Séminaire Modèles et Algorithmes Déterministes: CASYS

26/11/2015 - 09:30 Mr Ziad Sultan Salle 1 - Tour IRMA

This work deals with parallelization of Gaussian elimination over a finite field Z/pZ. This computation is motivated by numerous applications, including algebraic attacks with polynomial system solving, index calculus attacks on the discrete logarithm, etc.

We propose efficient parallel algorithms and implementations of LU factorization over word size prime fields and target shared memory architectures. With respect to numerical linear algebra, we have identified three major differences, specific to exact linear algebra.

First, the arithmetic complexity could be dominated by modular reductions. Therefore, it is mandatory to delay as much as possible these reductions. Delaying the latter can be done by accumulating several multiplications before reducing while keeping the result exact. This induces splitting the matrices in blocks of large size to accumulate multiplication operations as much as possible, without overflow.

Second, over a finite field stability is not an issue contrarily to numerical linear algebra. Therefore, asymptotically fast matrix multiplication algorithms, like Winograd's variant of Strassen's fast algorithm, can more easily be used on top of the BLAS. Their speed-up increases with matrix dimension. Thus, on one hand we need to choose sufficiently large blocks well suited to those fast variants and to delay modular reductions. On the other hand, a finer grain allows more flexibility to the scheduler for load and communication balancing.

Third, many applications over finite fields require the rank profile of the matrix which is a key invariant used in many applications using exact Gaussian elimination, such as Gröbner basis computations and computational number theory. Moreover, the rank profile is only discovered during the algorithm and thus the rank deficiency of some blocks leads to unpredictable dimensions of the tiles or slabs of the matrix.

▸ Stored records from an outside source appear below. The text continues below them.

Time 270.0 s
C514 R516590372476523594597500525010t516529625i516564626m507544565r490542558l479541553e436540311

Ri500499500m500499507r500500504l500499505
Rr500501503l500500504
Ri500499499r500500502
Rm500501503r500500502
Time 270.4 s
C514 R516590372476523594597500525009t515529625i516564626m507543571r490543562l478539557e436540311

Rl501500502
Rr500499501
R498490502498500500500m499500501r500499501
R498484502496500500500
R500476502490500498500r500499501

This creates challenges on the efficiency of the underlying scheduler to handle and balance dynamic workloads of heterogeneous tasks.

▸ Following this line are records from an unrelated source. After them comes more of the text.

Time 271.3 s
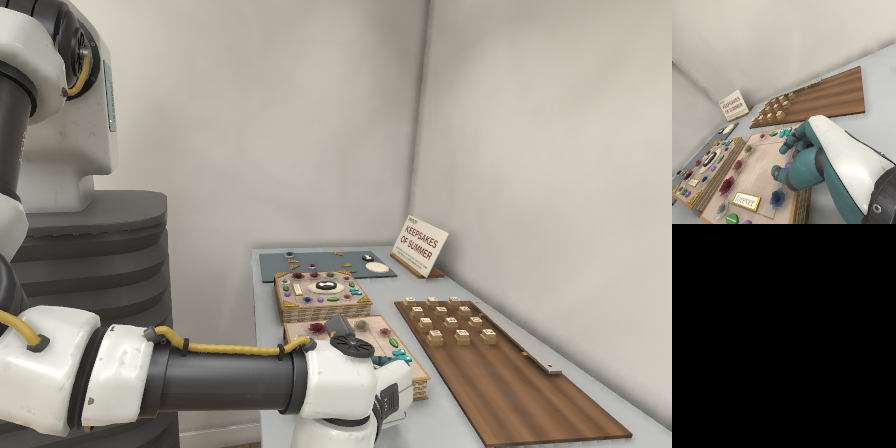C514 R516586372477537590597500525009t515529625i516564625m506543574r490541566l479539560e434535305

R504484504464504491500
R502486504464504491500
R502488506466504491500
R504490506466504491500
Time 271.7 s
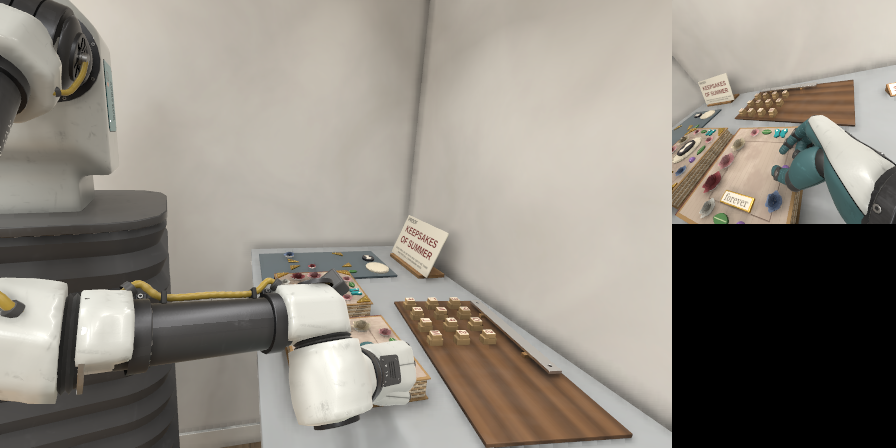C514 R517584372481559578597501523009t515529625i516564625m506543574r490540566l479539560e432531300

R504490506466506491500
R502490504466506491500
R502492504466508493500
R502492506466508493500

We thus propose and compare different parallelization strategies and block decomposition to tackle these issues: tile iterative with left-looking, right-looking and Crout variants with delayed modular reductions; slab and tile recursive variants; dynamic/static block cutting and adaptive coupling of the different variants. Experiments demonstrate that the tile recursive variant performs better and matches the performance of reference numerical software when no rank deficiency occur. Furthermore, even in the most heterogeneous case, namely when all pivot blocks are rank deficient, we show that it is possible to maintain a high efficiency.